Olhar a vida de frente, desintegrando-se, depenhando-se, evaporando-se, esquartejando-se, devorando-se a si mesma, engolindo-se sem tréguas. Até não ter.

Respirar em apneia, em convulsão, o corpo em espasmos, até ao silêncio. Dar de frente com o silêncio. E aí, comunicar.

Nesse lugar onde o supérfluo viveu por tanto tempo, há um espaço aberto, uma clareira no meio do nada, uma terra firme, um solo vivo. É um lugar antigo, familiar, tem um cheiro conhecido, arrepia a pele e abre de novo os poros. Remexe as entranhas, faz de novo crescer as unhas, tremer de leve as pontas dos dedos. Gera um formigueiro, um desassossego. No afã de viver abre-se de novo o corpo, de água na boca procuram-se frutas maduras.

A madureza é um cavalo bravo. A sombra de um carvalho. Um livro aberto, uma lamparina acesa no meio da noite. Um uivo, um grito, um gemido. Aqui há lugar para tudo e para nada. A vida toma-se nos braços de si mesma. E fica.

A pressa, a fúria, o medo de sentir, os enganos, as ilusões, as fugas. Todas as fugas, aqui, onde a vida que se olha a si mesma, e fica.

E se nos falta o que fazer, e se nos faltam as palavras, as dicas, os truques, os conselhos, que importa? E se nos falta arrumar a casa, encher a mesa, pentear o cabelo, lavar os lençois, que importa?

Que importa, quando amanhã a porta se fechar e desapareceres para sempre na bruma dos tempos. O que importa?

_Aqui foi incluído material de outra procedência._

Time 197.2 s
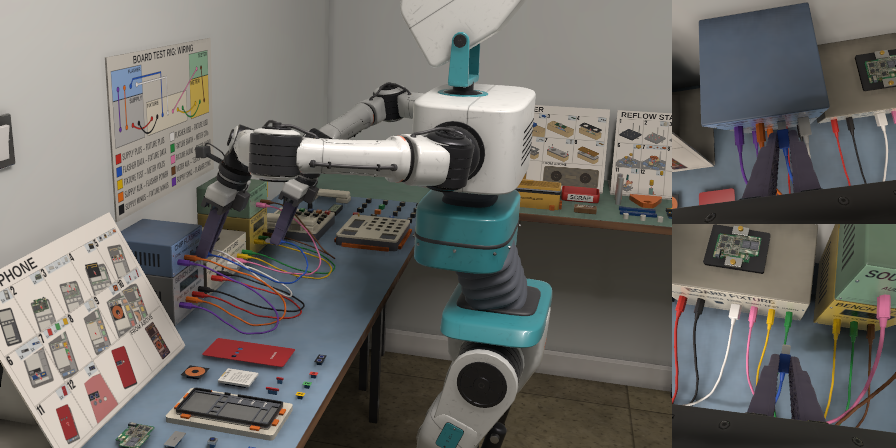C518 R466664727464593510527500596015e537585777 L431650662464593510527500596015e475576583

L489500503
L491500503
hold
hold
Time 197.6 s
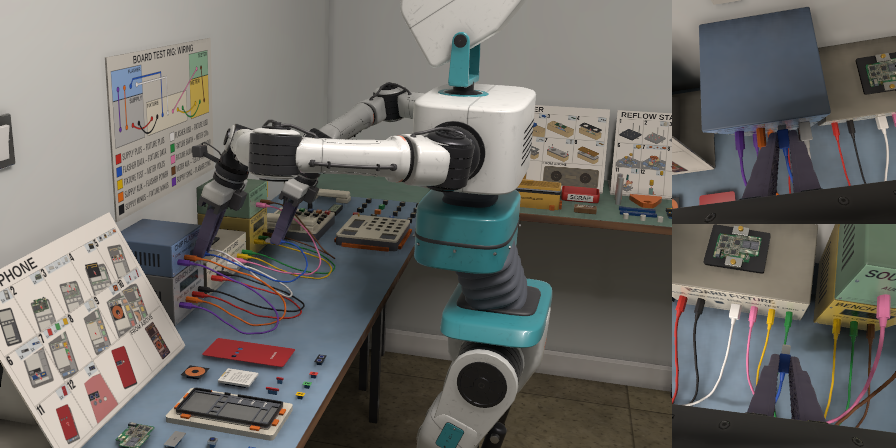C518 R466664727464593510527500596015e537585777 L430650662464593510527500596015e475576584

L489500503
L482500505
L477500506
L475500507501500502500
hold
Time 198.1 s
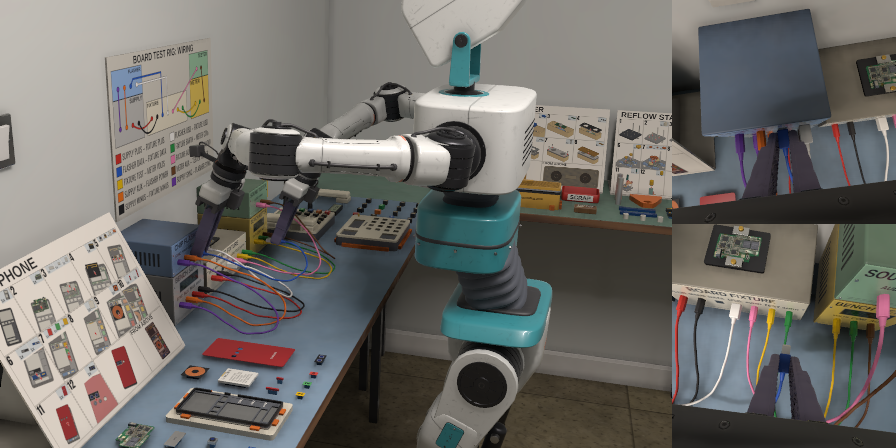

Quem importa? O que fica depois de pousares os sacos do supermercado no chão da cozinha, de receberes mais um salário, de pagares de novo as contas, de ires almoçar por favor a casa da sogra, de veres a novela, a bola, as noticias do virus, de tomares comprimidos para dormir e para a cordar, de fingires um orgasmo, de conquistares mais um corpo para a tua cama, de o descartares no dia seguinte, de o manteres como forma de sustento do vazio. Que nome tem esse vazio?

O que lês entre as linhas, entre os espaços, no silêncio, no ruído. O que lês quando os labios de movem devagar, acompanhando um qualquer brilho nos olhos, e um gesticular de mãos. Que histórias ainda te conta a VIDA?